The most effective formats would combine structured discussion with practical, participatory methods that bring out real-world experience rather than only formal statements. A strong model would be to use short plenary sessions for shared framing, followed by smaller breakout groups focused on specific themes or use cases. This makes the Dialogue more dynamic and ensures that different stakeholder groups can contribute meaningfully. Another effective format would be case-based working sessions, where participants discuss concrete deployment scenarios from sectors such as healthcare, education, finance, or public administration. These sessions help move the conversation from abstract principles to operational governance questions. The Dialogue could also benefit from multi-stakeholder clinics or labs, where governments, technical experts, civil society and industry work together to solve a defined challenge, such as transparency, interoperability, or capacity-building. This would encourage practical cooperation and produce tangible outputs. In addition, regional roundtables or hybrid participation formats would improve inclusion, especially for stakeholders who may not be able to travel. Structured written inputs, pre-meeting consultations, and moderated online participation could help ensure broader geographic and sectoral representation. Finally, the Dialogue should include a mechanism for follow-up and iteration, so that each meeting builds on the last. The most valuable engagement formats are those that create continuity, accountability and visible progress over time.

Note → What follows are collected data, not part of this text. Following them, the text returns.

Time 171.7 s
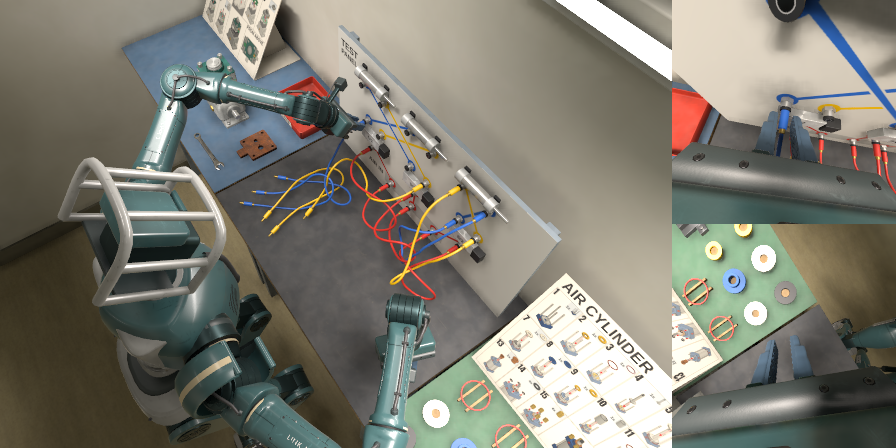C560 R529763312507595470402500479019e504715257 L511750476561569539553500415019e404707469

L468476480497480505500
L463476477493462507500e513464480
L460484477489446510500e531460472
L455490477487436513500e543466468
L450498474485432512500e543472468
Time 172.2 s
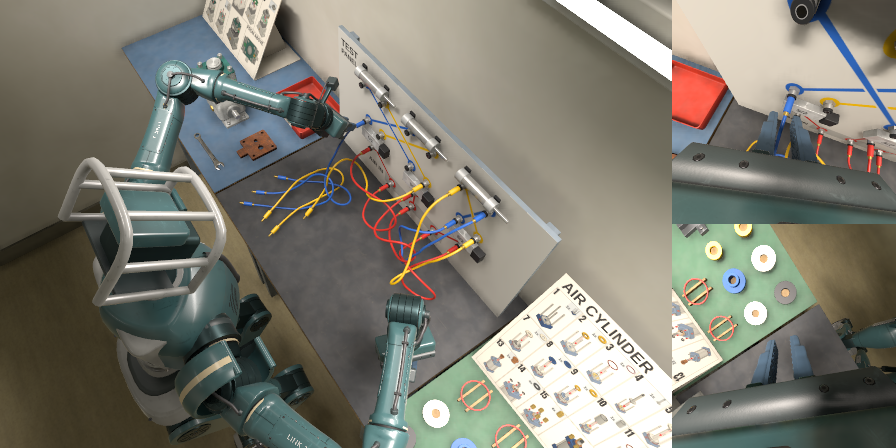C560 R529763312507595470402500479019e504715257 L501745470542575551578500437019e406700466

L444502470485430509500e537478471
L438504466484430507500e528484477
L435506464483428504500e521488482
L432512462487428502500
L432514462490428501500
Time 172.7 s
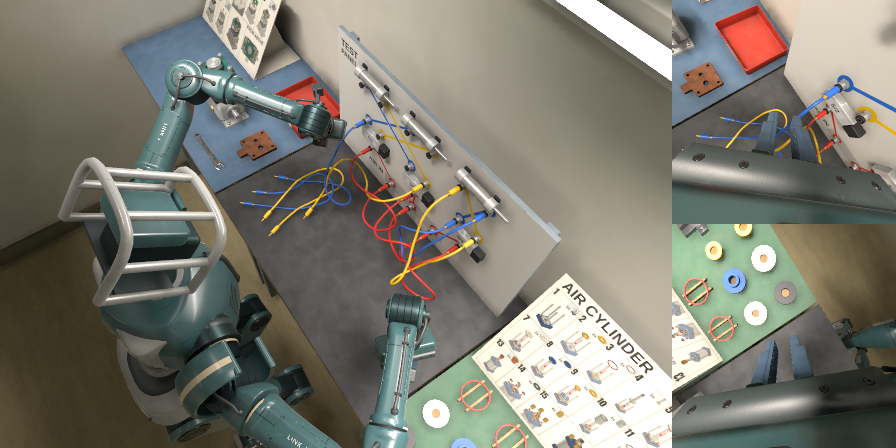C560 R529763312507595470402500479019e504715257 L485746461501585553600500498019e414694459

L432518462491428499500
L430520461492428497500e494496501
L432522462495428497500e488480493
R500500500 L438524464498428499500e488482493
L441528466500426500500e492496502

Please share examples of policies, practices, platforms, or approaches that promote effective AI governance or offer concrete solutions to addressing its challenges.

5

Examples that are especially relevant are: Clear AI governance frameworks with named accountability, approval rights, risk tiering, and update processes. Lifecycle controls such as validation before launch, continuous monitoring in production, incident response, and decommissioning rules. Human-in-the-loop oversight for high-impact use cases, so AI supports rather than replaces accountable human decision-making. Transparency and explainability practices that document model purpose, limits, data sources, and decision logic in a way stakeholders can understand. Cross-functional governance committees bringing together business, legal, compliance, privacy, security, and technical teams. Responsible AI platforms that provide monitoring, bias detection, audit trails, compliance checks, and performance dashboards. Sector-specific controls for regulated environments, where governance is adapted to the risk level of healthcare, finance, public services, or critical infrastructure. A useful pattern is to combine policy with operational tooling: rules alone are not enough unless they are embedded into workflows, monitoring, and ownership. The strongest approaches make governance practical, repeatable, and measurable across the full AI lifecycle.